I arrive at the gate of the local swimming basin. With good intention to sit on a sun lounge and drink Virgin Mary cocktails (more on that another time) and swan around in the water. It’s so blasted hot. I buy my ticket for entry and saunter off to settle the sun lounge fee when I am stopped. They want to check my bag for ammunition and weapons. My friend and I dissolve into giggles. Why me? I look like I just stepped out of a 1920’s garden tea party, complete with aspic.
We find our territory on an elevated platform overlooking the basins and less than half a metre beneath the VIP zone (which appears exactly the same as our area, except there is plastic turf and fatter cushions and cedar umbrellas instead of plastic and no one else). I’m royally upset that I don’t have plastic turf and furthermore that there are no Virgin Marys, even for VIPs.

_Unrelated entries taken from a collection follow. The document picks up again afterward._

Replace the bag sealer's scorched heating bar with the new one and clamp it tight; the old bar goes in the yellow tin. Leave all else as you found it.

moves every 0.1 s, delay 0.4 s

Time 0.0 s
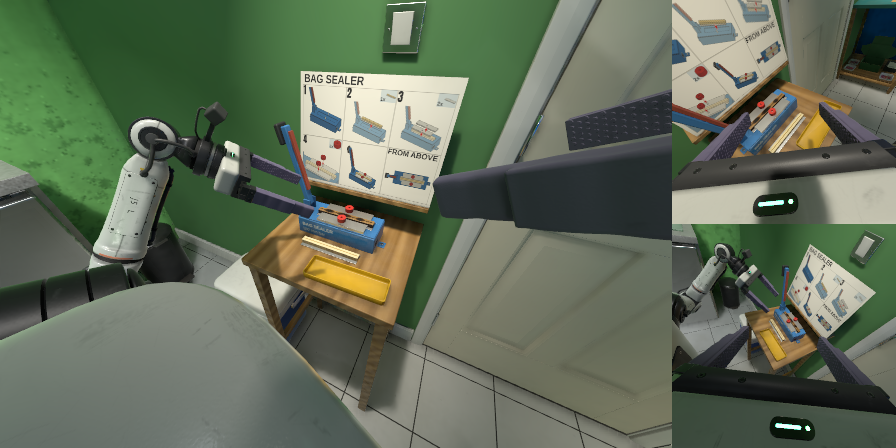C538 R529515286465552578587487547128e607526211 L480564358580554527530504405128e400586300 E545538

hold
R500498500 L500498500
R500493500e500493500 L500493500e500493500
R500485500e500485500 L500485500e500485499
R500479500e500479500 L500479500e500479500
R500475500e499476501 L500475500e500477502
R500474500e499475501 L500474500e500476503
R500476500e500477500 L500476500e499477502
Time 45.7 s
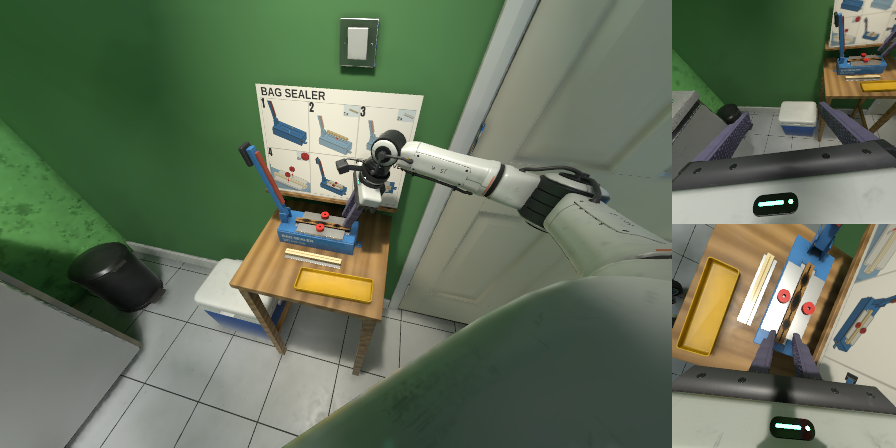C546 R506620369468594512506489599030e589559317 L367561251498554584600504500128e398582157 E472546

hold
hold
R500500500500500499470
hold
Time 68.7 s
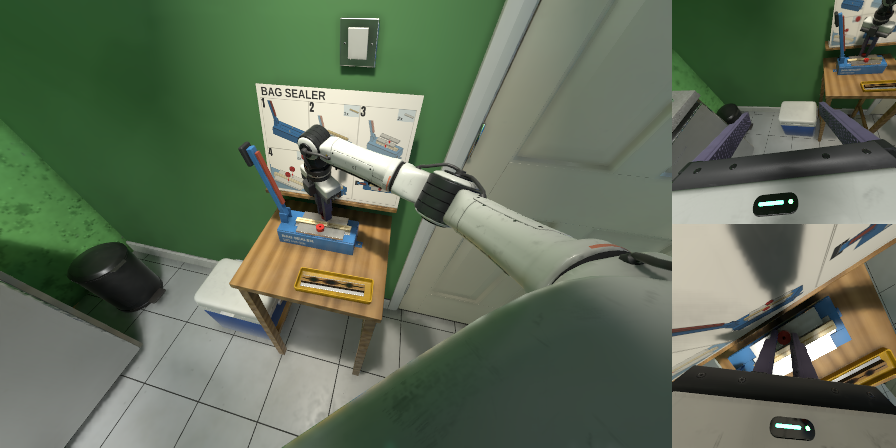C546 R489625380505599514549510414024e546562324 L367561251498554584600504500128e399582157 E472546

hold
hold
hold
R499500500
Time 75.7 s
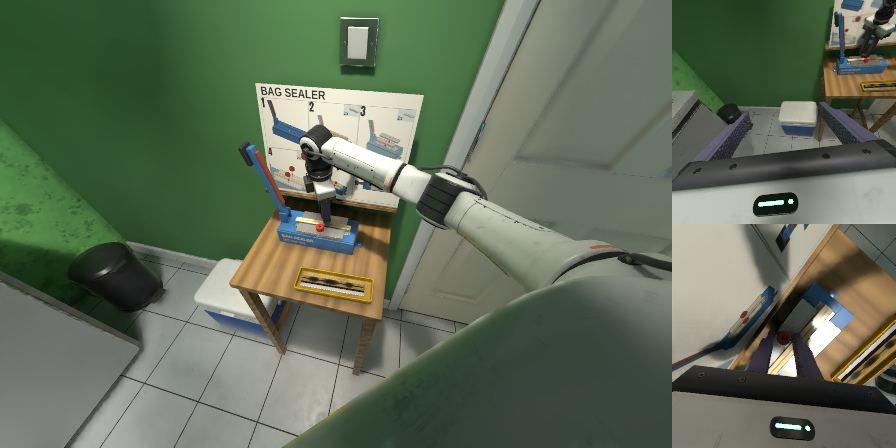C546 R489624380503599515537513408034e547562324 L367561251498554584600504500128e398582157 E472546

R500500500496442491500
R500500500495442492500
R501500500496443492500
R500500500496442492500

Dashing of to the change rooms, I don my togs and as I return to my chair I observe EVERY girl is in either a bikini (or a topless bikini). For years I’ve only worn bikinis. But of late, I simply love the lines of one-piece. They can look so damn spanking hot and for some reason they remind me of Sophia Loren, however I might need to eat more kartofki and probably should have emerged from a different swimming, oops, gene pool.
I feel I am the last bastion of the one-piece swimming suit. Possibly this is why I was checked for ammunition. Maybe the guy on the gate realised the power of the one-piece.